Gomez also recently lit up the Internet when photos from her vacation with Bieber were posted just days after the couple shared their first public kiss at the May 24 Billboard Music Awards. Compared with the nude shots of "High School Musical" star Vanessa Hudgens and Cyrus\' bong photos, the Gomez-Bieber pictures were child\'s play. Gomez takes it in stride.

"I have a love-hate relationship with the Internet," Gomez says, noting she does all of her own tweets. "I don\'t like it in general -- it\'s vicious. But it\'s also incredible that I can connect with fans, because I love to hear their feedback and let them know about my life."

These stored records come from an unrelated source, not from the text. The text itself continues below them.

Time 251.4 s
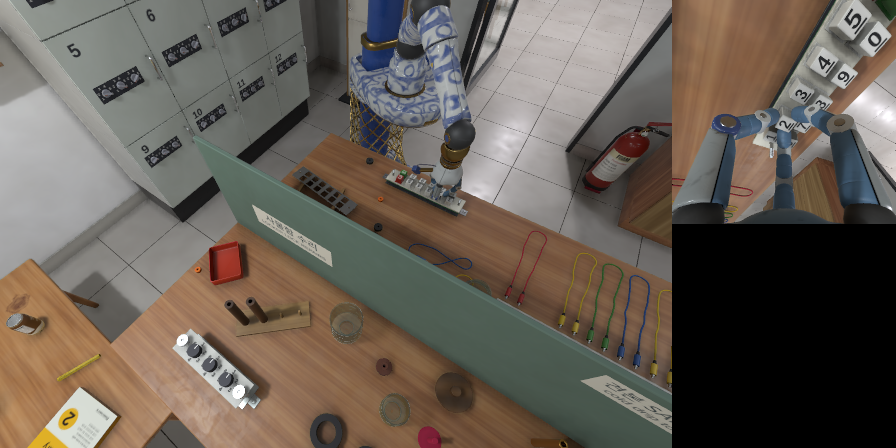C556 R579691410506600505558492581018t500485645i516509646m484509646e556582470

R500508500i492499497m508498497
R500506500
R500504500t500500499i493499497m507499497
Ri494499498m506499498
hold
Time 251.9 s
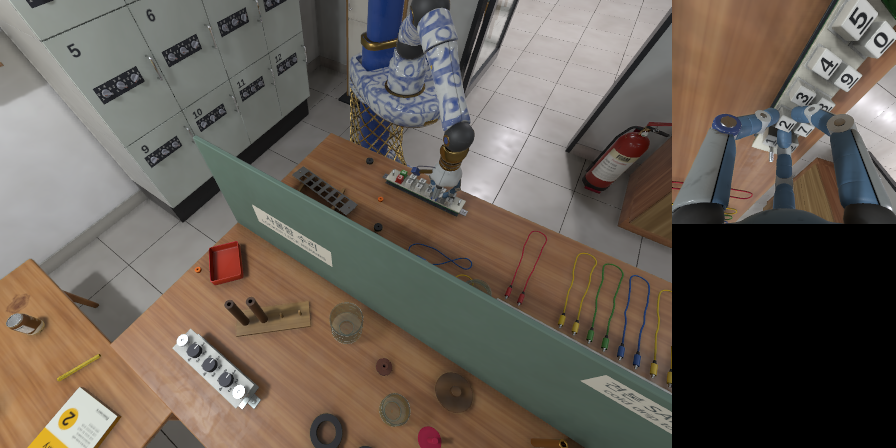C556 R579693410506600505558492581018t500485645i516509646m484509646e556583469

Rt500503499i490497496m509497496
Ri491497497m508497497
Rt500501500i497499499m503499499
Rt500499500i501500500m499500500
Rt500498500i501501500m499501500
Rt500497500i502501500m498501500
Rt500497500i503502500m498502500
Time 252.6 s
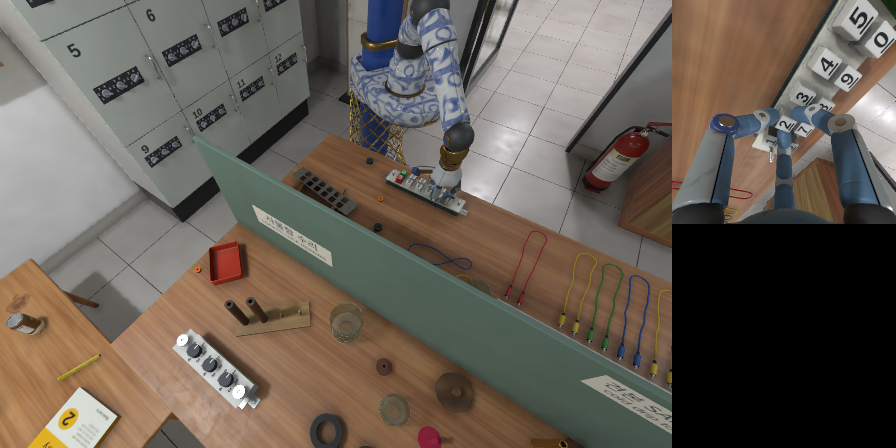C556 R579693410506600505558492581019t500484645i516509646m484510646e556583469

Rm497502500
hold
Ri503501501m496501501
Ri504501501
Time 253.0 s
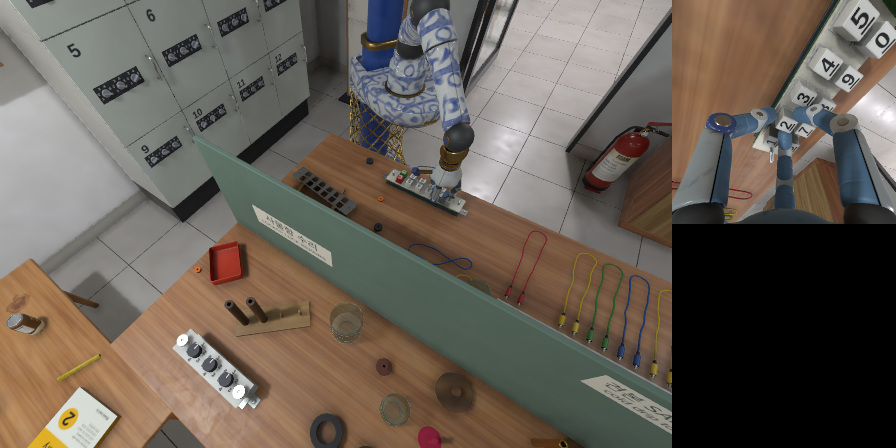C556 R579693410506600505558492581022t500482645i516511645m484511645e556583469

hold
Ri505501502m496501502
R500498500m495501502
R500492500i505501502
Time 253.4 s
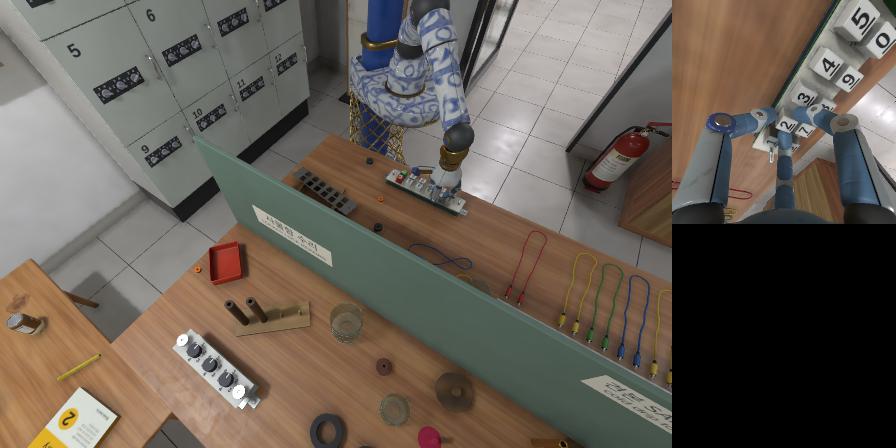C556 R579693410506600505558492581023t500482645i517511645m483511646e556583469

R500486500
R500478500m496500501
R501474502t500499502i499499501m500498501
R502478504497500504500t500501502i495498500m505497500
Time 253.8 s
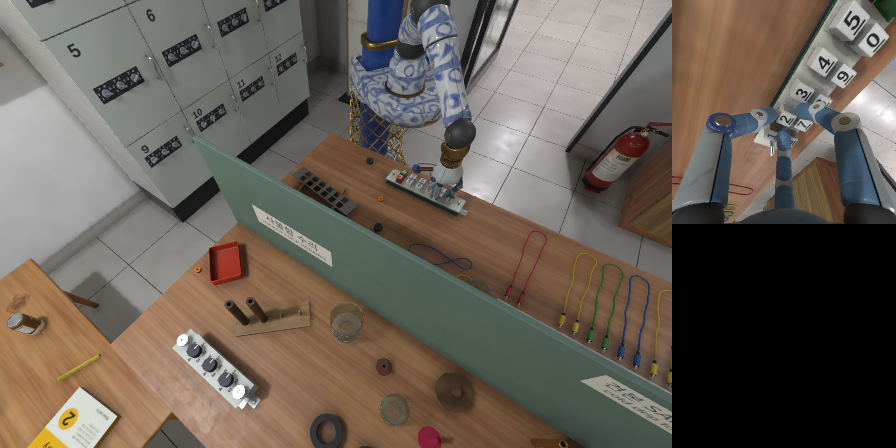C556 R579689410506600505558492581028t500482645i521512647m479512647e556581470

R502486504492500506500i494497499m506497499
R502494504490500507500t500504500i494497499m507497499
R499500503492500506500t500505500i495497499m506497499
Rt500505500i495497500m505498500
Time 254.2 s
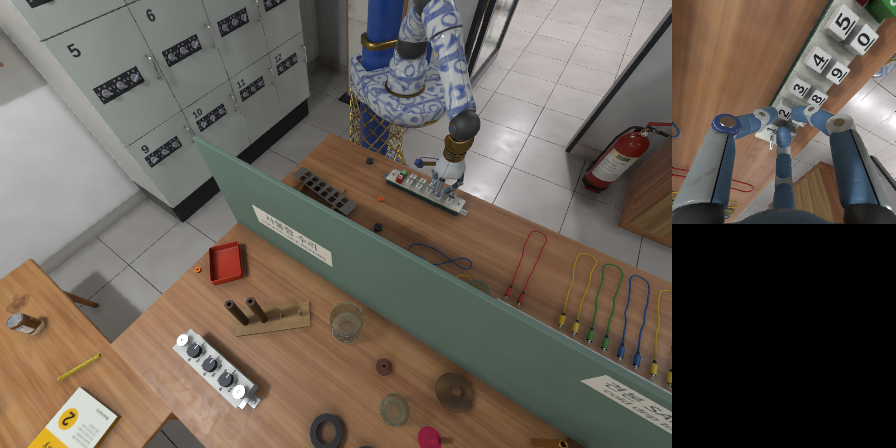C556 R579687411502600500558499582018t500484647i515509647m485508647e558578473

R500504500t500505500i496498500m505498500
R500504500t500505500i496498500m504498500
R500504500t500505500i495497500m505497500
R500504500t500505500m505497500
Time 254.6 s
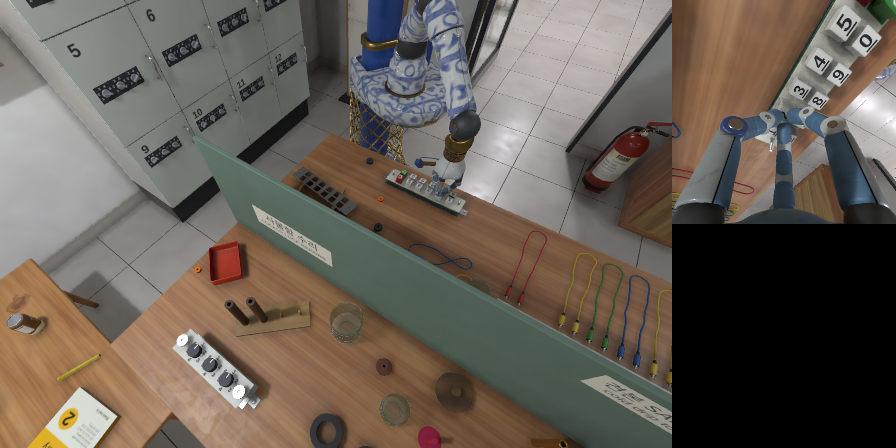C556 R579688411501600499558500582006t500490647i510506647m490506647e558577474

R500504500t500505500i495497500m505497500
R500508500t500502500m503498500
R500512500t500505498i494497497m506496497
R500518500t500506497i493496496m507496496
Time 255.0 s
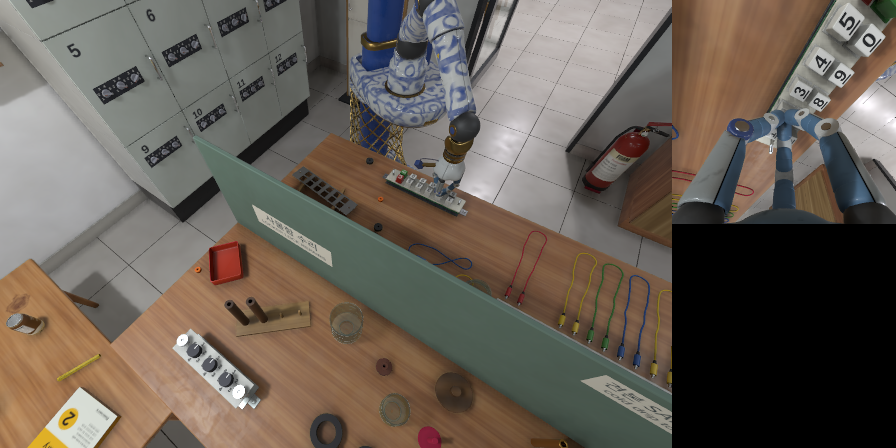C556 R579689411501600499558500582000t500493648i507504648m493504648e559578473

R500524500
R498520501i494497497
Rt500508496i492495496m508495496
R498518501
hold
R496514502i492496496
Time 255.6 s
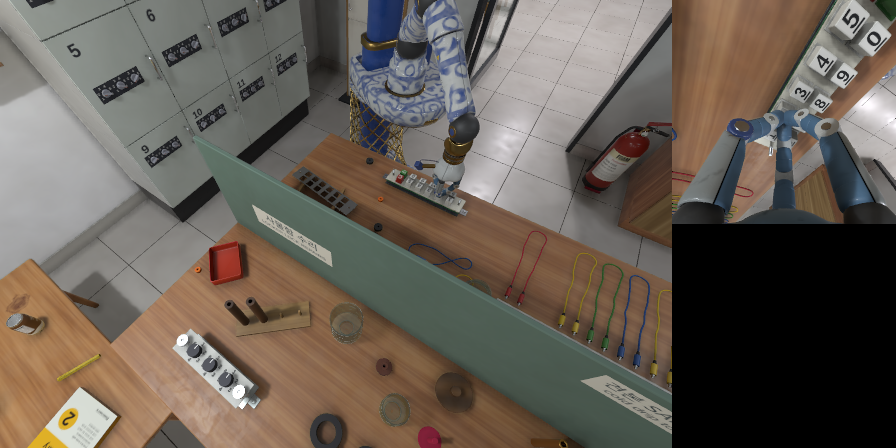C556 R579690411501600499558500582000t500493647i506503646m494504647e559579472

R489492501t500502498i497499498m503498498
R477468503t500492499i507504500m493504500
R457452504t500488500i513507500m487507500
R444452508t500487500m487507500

The challenge now for Fox 2000 and Hollywood Records is to convert those online fans into actual consumers. They\'re starting by putting Gomez in front of her fans by filling her June calendar with events that combine music and film. The Fox 2000 marketing team has her cutting across the country to visit upscale shopping centers to promote the film, and in many of those cities, she\'ll promote her album on radio and TV. In some cases, Gomez will perform with acoustic guitar on the radio. "I love stripping the music down to bass and guitar," she says. "[It] gives the songs a whole new meaning."

That effort -- piling radio and TV atop the mall visits -- is another quality that singles out Gomez, Gabler says."She\'s a hardworking girl -- very few work as hard as she does -- and she loves it," Gabler says. "She\'s going around the country, going out to see the audiences. You can\'t get more connected than that."